Mit 31 Punkten teilen sich Bruno Spengler und Martin Tomczyk den fünften Rang in der Gesamtwertung - doch so ähnlich ihre derzeitige Position auch erscheinen mag: ihre Barcelona-Rennen hätten unterschiedlicher nicht ablaufen können. Tomczyk beschäftigte sich über 50 Runden lang mit Bernd Schneider, während für Spengler schon nach wenigen Runden Endstation war und die Reise nach Spanien nichts Zählbares mehr brachte.

"Ich lag hinter Prémat, der ist in der zweiten Kurve immer eine sehr weite Linie gefahren und hat so Kies aufgeschleudert", berichtete der Kanadier über die Entstehung seines Ausscheidens. Mindestens ein Stein trat dabei so ungünstig in sein Auto ein, dass es einen Kühler zerschlug und die Motortemperatur immer weiter anstieg. "An die Meisterschaft muss ich nun nicht mehr denken. Ich werde trotzdem weiter einen guten Job machen, vielleicht hole ich noch einen Sieg und dann schauen wir mal, wie es nach Hockenheim aussieht."

Spengler + Tomczyk = Scheider

Während der Mercedes-Mann schon an der Box schmollte, erlebte sein Kollege aus dem Lager der Ingolstädter ein spannendes Rennen, welches ihm vor allem Bernd Schneider versüßte. "Nach zehn Runden sind wir aber die selben Zeiten gefahren.

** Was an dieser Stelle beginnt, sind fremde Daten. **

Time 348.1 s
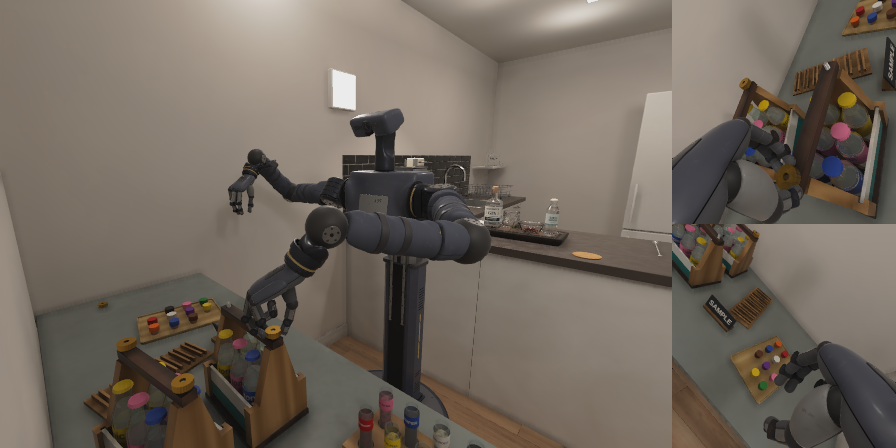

Zuvor hatte ich in den schnellen Kurven Vorteile, bis meine Hinterreifen mehr abgebaut haben, als die der Mercedes-Fahrer", so Tomczyk im Gespräch mit dem adrivo Motorsport Magazin. Von dort an schwanden die Chancen des Audianers von Runde zu Runde: "Die letzten fünf Runden war Mercedes schneller. Sie hatten einfach mehr Traktion als wir, was sich besonders im dritten Sektor auswirkt. Dort haben wir viel Zeit liegen lassen."

Nach neun Rennen kommen Spengler und Tomczyk auf nun 31 Zähler - Tabellenführer Timo Scheider hat mittlerweile einen doppelt so hohen Punktestand. Während sich der Rosenheimer schon oft in den Dienst seiner Teamkollegen stellte, betritt Spengler Neuland. "Mein Ziel ist es zunächst, so weit wie möglich nach vorne zu fahren. Wenn dann die Situation kommt, jemandem zu helfen, werde ich das gerne machen", so der AMG-Pilot. "Die Meisterschaft hängt nicht von einem einzelnen Fahrer ab, sondern von der ganzen Mannschaft hinter ihm."